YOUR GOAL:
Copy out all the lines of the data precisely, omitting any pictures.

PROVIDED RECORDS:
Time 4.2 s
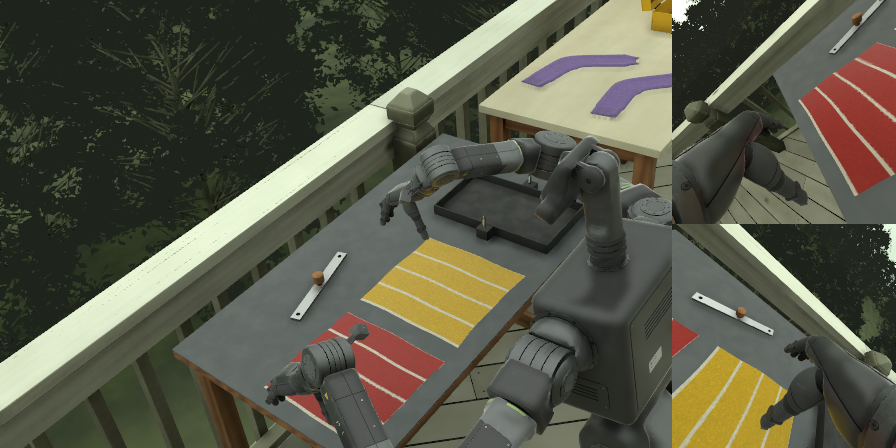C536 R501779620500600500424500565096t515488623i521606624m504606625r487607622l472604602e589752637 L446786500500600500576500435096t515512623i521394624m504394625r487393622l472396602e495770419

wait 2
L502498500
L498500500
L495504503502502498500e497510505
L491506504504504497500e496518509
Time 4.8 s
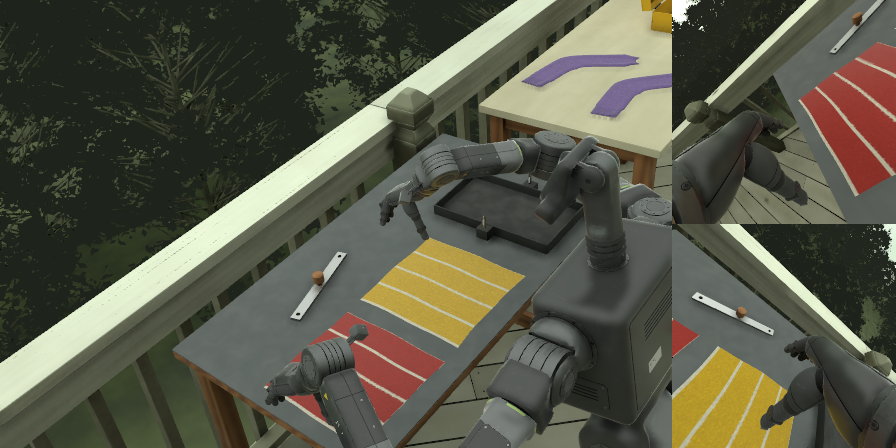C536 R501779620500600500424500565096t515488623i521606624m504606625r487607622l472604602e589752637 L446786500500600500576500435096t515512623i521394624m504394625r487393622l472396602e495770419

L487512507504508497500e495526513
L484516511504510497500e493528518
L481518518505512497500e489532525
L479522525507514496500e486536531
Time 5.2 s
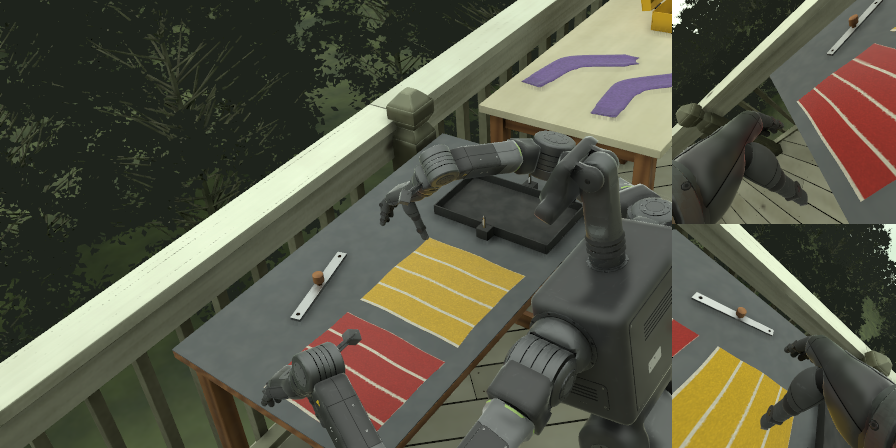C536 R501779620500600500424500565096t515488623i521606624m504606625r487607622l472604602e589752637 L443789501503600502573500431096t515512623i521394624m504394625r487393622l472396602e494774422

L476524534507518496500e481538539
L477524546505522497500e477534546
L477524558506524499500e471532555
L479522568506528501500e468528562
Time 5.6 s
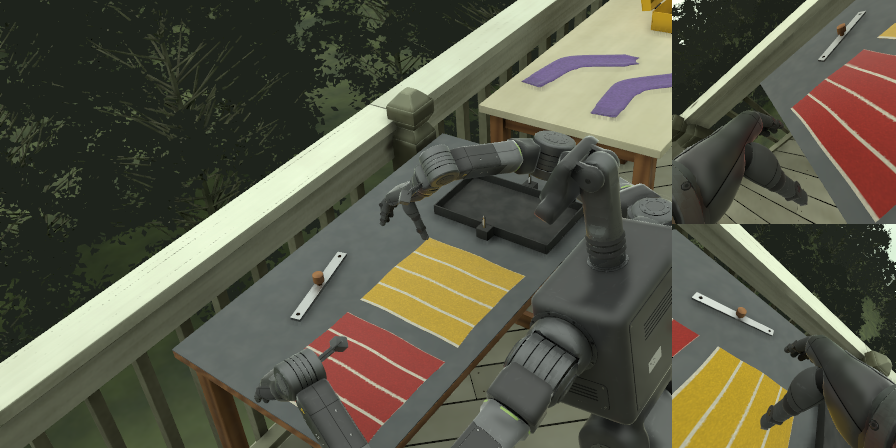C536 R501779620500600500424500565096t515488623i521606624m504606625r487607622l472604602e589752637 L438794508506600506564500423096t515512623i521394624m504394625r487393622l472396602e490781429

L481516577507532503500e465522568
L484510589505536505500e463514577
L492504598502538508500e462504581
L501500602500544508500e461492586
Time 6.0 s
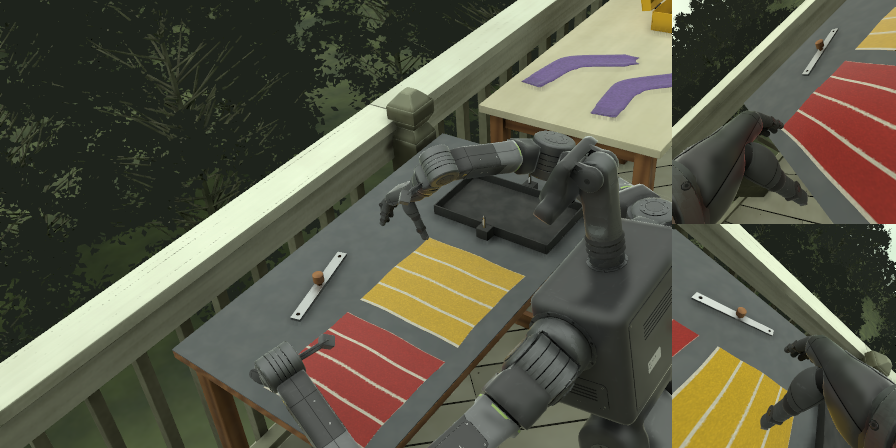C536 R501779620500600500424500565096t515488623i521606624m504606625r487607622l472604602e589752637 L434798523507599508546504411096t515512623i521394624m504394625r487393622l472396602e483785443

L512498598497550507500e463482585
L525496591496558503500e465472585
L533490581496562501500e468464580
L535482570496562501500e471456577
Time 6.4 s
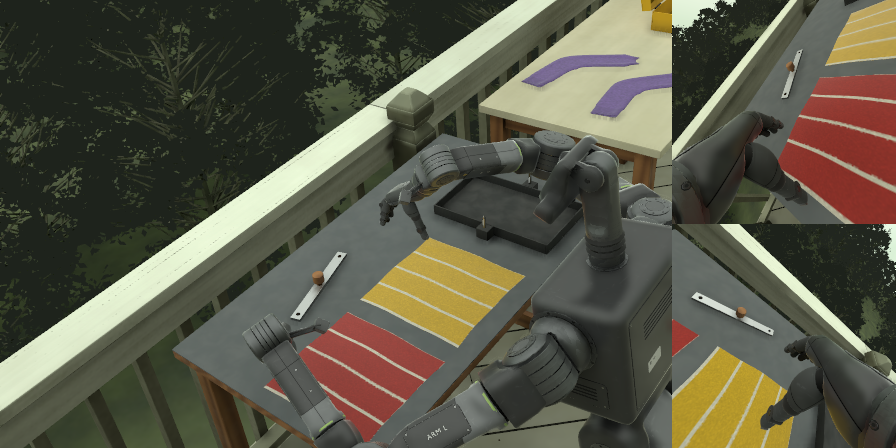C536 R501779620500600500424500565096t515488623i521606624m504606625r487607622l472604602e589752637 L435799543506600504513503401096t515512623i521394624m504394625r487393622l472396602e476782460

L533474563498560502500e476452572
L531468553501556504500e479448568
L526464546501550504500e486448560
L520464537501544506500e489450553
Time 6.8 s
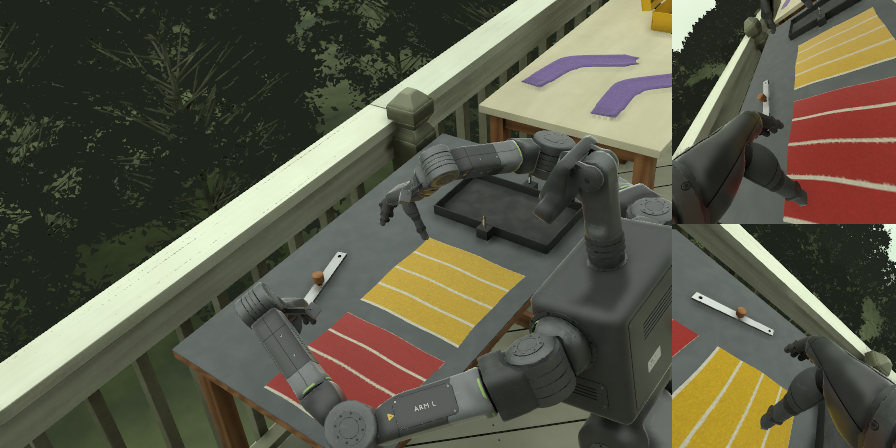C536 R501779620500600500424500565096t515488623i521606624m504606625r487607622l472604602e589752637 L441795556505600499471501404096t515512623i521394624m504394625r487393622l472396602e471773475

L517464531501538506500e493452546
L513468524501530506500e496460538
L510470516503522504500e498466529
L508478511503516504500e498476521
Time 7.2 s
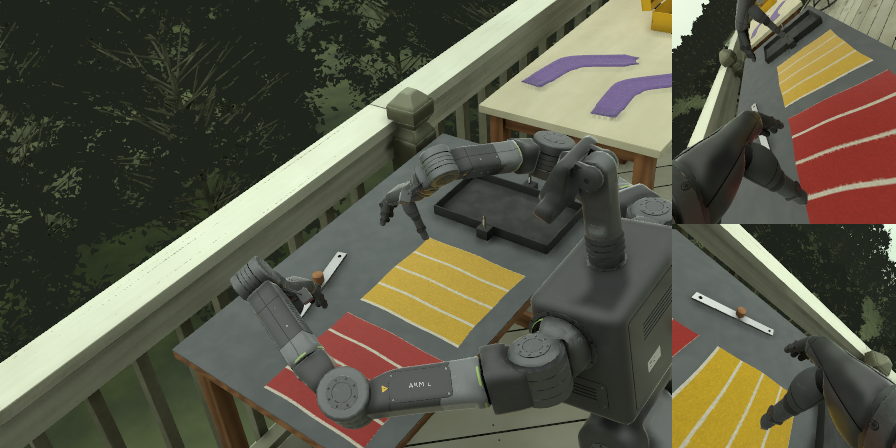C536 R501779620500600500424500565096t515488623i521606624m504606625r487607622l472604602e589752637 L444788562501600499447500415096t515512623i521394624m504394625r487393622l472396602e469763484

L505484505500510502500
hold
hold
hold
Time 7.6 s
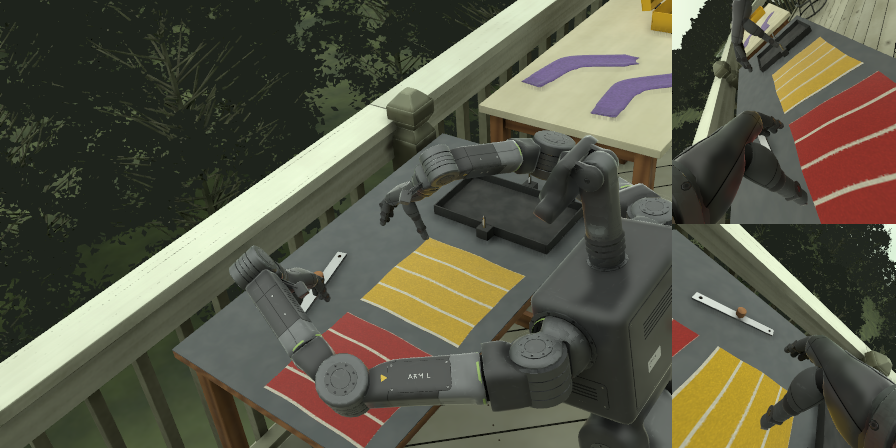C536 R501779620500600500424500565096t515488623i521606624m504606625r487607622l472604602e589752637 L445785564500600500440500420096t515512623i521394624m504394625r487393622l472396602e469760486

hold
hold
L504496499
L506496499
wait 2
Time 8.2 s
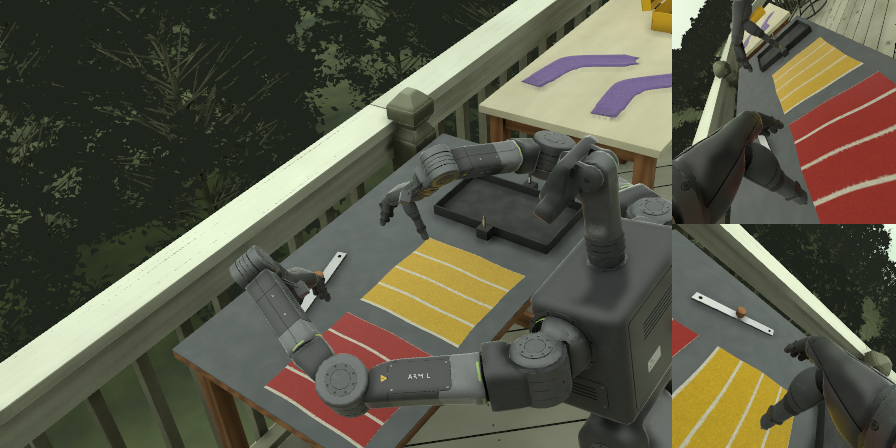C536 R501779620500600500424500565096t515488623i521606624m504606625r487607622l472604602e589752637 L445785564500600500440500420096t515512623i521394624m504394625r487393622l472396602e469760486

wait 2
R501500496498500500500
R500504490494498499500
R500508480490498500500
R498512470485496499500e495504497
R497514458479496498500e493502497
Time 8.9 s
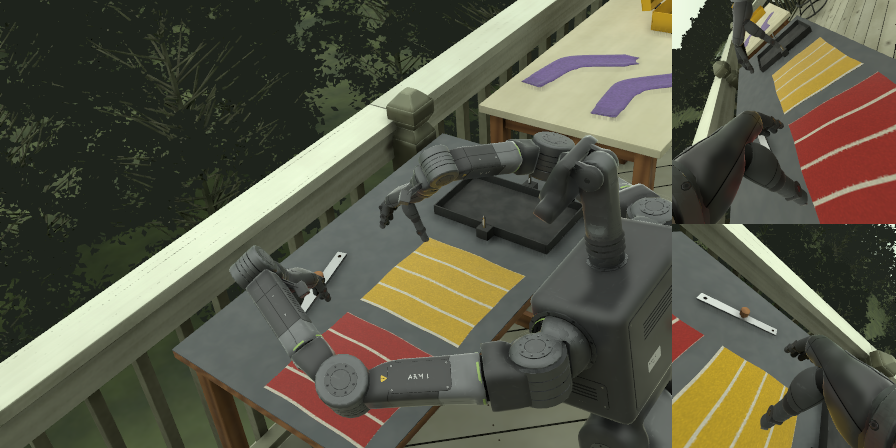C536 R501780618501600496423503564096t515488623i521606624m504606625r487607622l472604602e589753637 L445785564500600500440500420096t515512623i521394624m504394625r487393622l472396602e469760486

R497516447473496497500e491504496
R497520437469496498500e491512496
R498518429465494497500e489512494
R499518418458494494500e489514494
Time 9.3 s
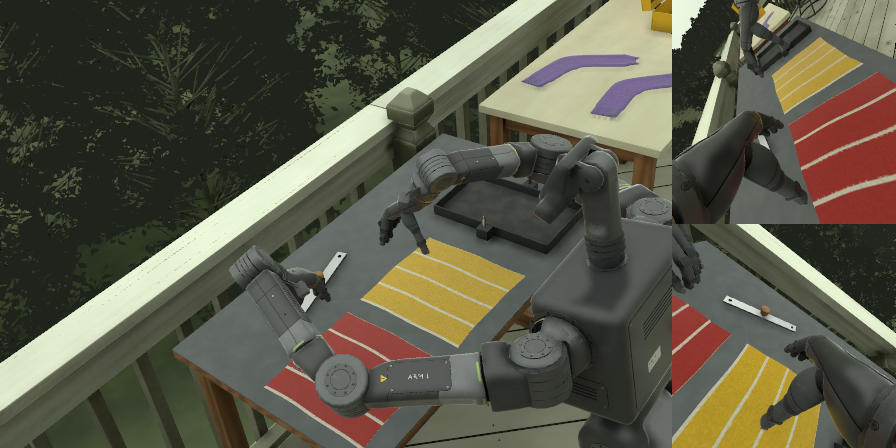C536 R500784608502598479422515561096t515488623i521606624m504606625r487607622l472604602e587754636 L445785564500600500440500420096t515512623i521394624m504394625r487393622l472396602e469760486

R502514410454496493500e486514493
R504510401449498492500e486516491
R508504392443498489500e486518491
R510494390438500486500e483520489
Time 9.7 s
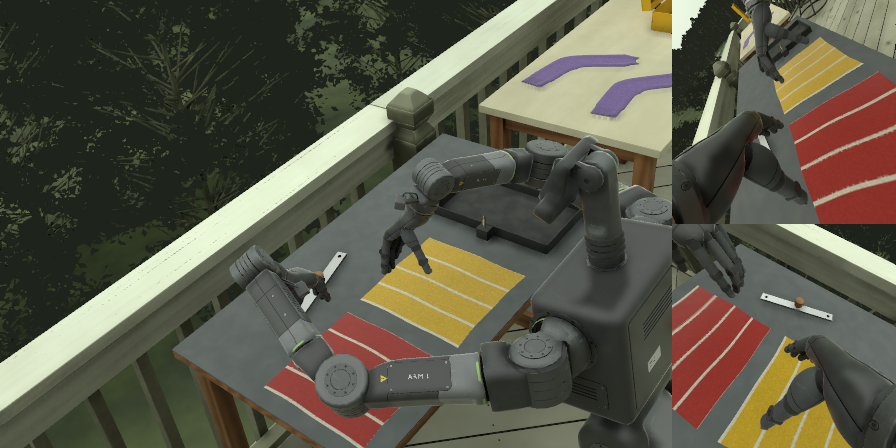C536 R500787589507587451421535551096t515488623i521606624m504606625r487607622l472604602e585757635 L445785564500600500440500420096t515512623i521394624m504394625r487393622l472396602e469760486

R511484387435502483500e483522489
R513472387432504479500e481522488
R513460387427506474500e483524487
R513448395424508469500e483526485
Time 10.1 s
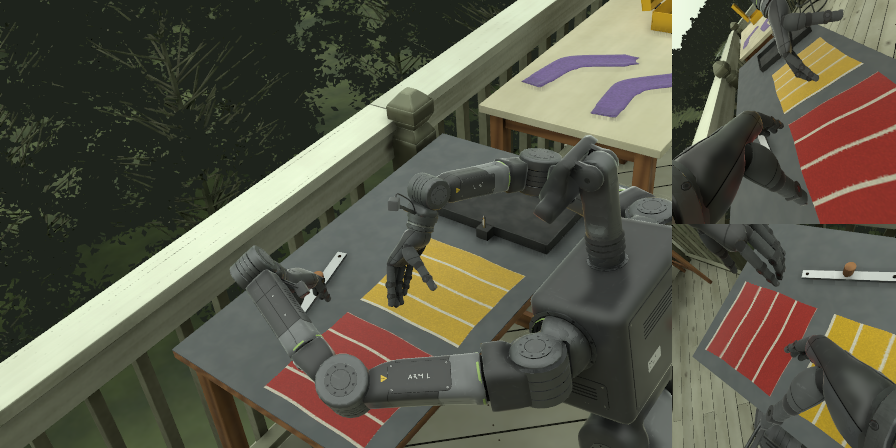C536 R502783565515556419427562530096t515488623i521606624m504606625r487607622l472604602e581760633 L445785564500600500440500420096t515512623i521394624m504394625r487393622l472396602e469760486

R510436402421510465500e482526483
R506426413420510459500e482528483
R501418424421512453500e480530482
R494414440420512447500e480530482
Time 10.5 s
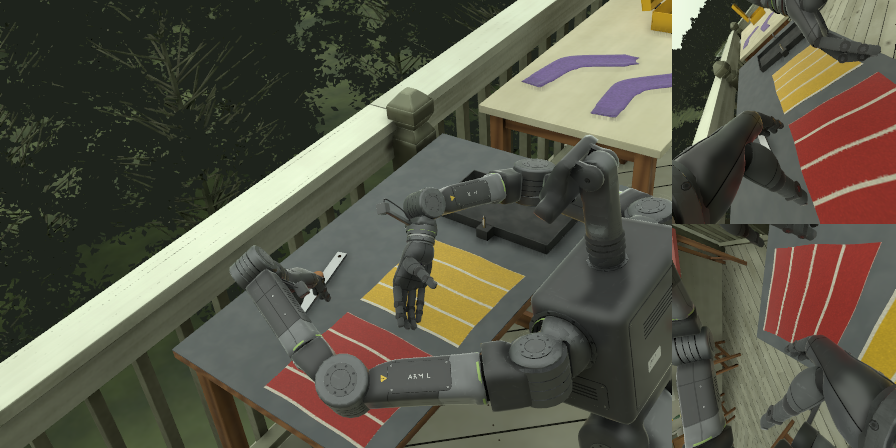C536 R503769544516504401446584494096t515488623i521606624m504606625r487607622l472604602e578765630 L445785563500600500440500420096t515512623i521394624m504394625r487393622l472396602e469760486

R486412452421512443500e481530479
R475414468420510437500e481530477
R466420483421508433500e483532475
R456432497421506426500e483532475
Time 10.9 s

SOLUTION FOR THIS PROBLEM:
Time 4.2 s
C536 R501779620500600500424500565096t515488623i521606624m504606625r487607622l472604602e589752637 L446786500500600500576500435096t515512623i521394624m504394625r487393622l472396602e495770419

wait 2
L502498500
L498500500
L495504503502502498500e497510505
L491506504504504497500e496518509
Time 4.8 s
C536 R501779620500600500424500565096t515488623i521606624m504606625r487607622l472604602e589752637 L446786500500600500576500435096t515512623i521394624m504394625r487393622l472396602e495770419

L487512507504508497500e495526513
L484516511504510497500e493528518
L481518518505512497500e489532525
L479522525507514496500e486536531
Time 5.2 s
C536 R501779620500600500424500565096t515488623i521606624m504606625r487607622l472604602e589752637 L443789501503600502573500431096t515512623i521394624m504394625r487393622l472396602e494774422

L476524534507518496500e481538539
L477524546505522497500e477534546
L477524558506524499500e471532555
L479522568506528501500e468528562
Time 5.6 s
C536 R501779620500600500424500565096t515488623i521606624m504606625r487607622l472604602e589752637 L438794508506600506564500423096t515512623i521394624m504394625r487393622l472396602e490781429

L481516577507532503500e465522568
L484510589505536505500e463514577
L492504598502538508500e462504581
L501500602500544508500e461492586
Time 6.0 s
C536 R501779620500600500424500565096t515488623i521606624m504606625r487607622l472604602e589752637 L434798523507599508546504411096t515512623i521394624m504394625r487393622l472396602e483785443

L512498598497550507500e463482585
L525496591496558503500e465472585
L533490581496562501500e468464580
L535482570496562501500e471456577
Time 6.4 s
C536 R501779620500600500424500565096t515488623i521606624m504606625r487607622l472604602e589752637 L435799543506600504513503401096t515512623i521394624m504394625r487393622l472396602e476782460

L533474563498560502500e476452572
L531468553501556504500e479448568
L526464546501550504500e486448560
L520464537501544506500e489450553
Time 6.8 s
C536 R501779620500600500424500565096t515488623i521606624m504606625r487607622l472604602e589752637 L441795556505600499471501404096t515512623i521394624m504394625r487393622l472396602e471773475

L517464531501538506500e493452546
L513468524501530506500e496460538
L510470516503522504500e498466529
L508478511503516504500e498476521
Time 7.2 s
C536 R501779620500600500424500565096t515488623i521606624m504606625r487607622l472604602e589752637 L444788562501600499447500415096t515512623i521394624m504394625r487393622l472396602e469763484

L505484505500510502500
hold
hold
hold
Time 7.6 s
C536 R501779620500600500424500565096t515488623i521606624m504606625r487607622l472604602e589752637 L445785564500600500440500420096t515512623i521394624m504394625r487393622l472396602e469760486

hold
hold
L504496499
L506496499
wait 2
Time 8.2 s
C536 R501779620500600500424500565096t515488623i521606624m504606625r487607622l472604602e589752637 L445785564500600500440500420096t515512623i521394624m504394625r487393622l472396602e469760486

wait 2
R501500496498500500500
R500504490494498499500
R500508480490498500500
R498512470485496499500e495504497
R497514458479496498500e493502497
Time 8.9 s
C536 R501780618501600496423503564096t515488623i521606624m504606625r487607622l472604602e589753637 L445785564500600500440500420096t515512623i521394624m504394625r487393622l472396602e469760486

R497516447473496497500e491504496
R497520437469496498500e491512496
R498518429465494497500e489512494
R499518418458494494500e489514494
Time 9.3 s
C536 R500784608502598479422515561096t515488623i521606624m504606625r487607622l472604602e587754636 L445785564500600500440500420096t515512623i521394624m504394625r487393622l472396602e469760486

R502514410454496493500e486514493
R504510401449498492500e486516491
R508504392443498489500e486518491
R510494390438500486500e483520489
Time 9.7 s
C536 R500787589507587451421535551096t515488623i521606624m504606625r487607622l472604602e585757635 L445785564500600500440500420096t515512623i521394624m504394625r487393622l472396602e469760486

R511484387435502483500e483522489
R513472387432504479500e481522488
R513460387427506474500e483524487
R513448395424508469500e483526485
Time 10.1 s
C536 R502783565515556419427562530096t515488623i521606624m504606625r487607622l472604602e581760633 L445785564500600500440500420096t515512623i521394624m504394625r487393622l472396602e469760486

R510436402421510465500e482526483
R506426413420510459500e482528483
R501418424421512453500e480530482
R494414440420512447500e480530482
Time 10.5 s
C536 R503769544516504401446584494096t515488623i521606624m504606625r487607622l472604602e578765630 L445785563500600500440500420096t515512623i521394624m504394625r487393622l472396602e469760486

R486412452421512443500e481530479
R475414468420510437500e481530477
R466420483421508433500e483532475
R456432497421506426500e483532475
Time 10.9 s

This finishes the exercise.